This description of the palace of Odin is a natural picture of the manners of the ancient Scandinavians and Germans. Prompted by the wants of their climate, and the impulse of their own temperament, they formed to themselves a delicious paradise in their own way; where they were to eat and drink, and fight. The women, to whom they assigned a place there, were introduced for no other purpose but to fill their cups.

The Mohammedan paradise differs from this. Women there, are for man's pleasure. The day is always serene, the air forever pure, and a soft celestial light clothes all things in transfigured beauty. Majestic groves, verdant meadows, and blooming gardens vary the landscape. There, in radiant halls, dwell the departed, ever blooming and beautiful, ever laughing and gay.

The American Indian calculates upon finding successful chases after wild animals, verdant plains, and no winter, as the characteristics of his "future life."

The red Indian, when told by a missionary that in the "promised land" they would neither eat, drink, hunt, nor marry a wife, contemptuously replied, that instead of wishing to go there, he should deem his residence in such a place as the greatest possible calamity.

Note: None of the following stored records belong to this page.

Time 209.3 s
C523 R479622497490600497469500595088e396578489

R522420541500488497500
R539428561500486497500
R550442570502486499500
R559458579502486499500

Many not only rejected such a destiny for themselves, but were indignant at the attempt to decoy their children into such a comfortless region.

All nations of the earth have had their heavens. As Moore observes:

"A heaven, too, ye must have, ye lords of dust—
A splendid paradise, poor souls, ye must:
That prophet ill sustains his holy call
Who finds not heavens to suit the tastes of all.
Vain things! as lust or vanity inspires,
The heaven of each is but what each desires."

Heaven was born of the sky,[391:1] and nurtured by cunning priests, who made man a coward and a slave.

Hell was built by priests, and nurtured by the fears and servile fancies of man during the ages when dungeons of torture were a recognized part of every government, and when God was supposed to be an infinite tyrant, with infinite resources of vengeance.

The devil is an imaginary being, invented by primitive man to account for the existence of evil, and relieve God of his responsibility. The famous Hindoo Rakshasas of our Aryan ancestors—the dark and evil clouds personified—are the originals of all devils. The cloudy shape has assumed a thousand different forms, horrible or grotesque and ludicrous, to suit the changing fancies of the ages.

But strange as it may appear, the god of one nation became the devil of another.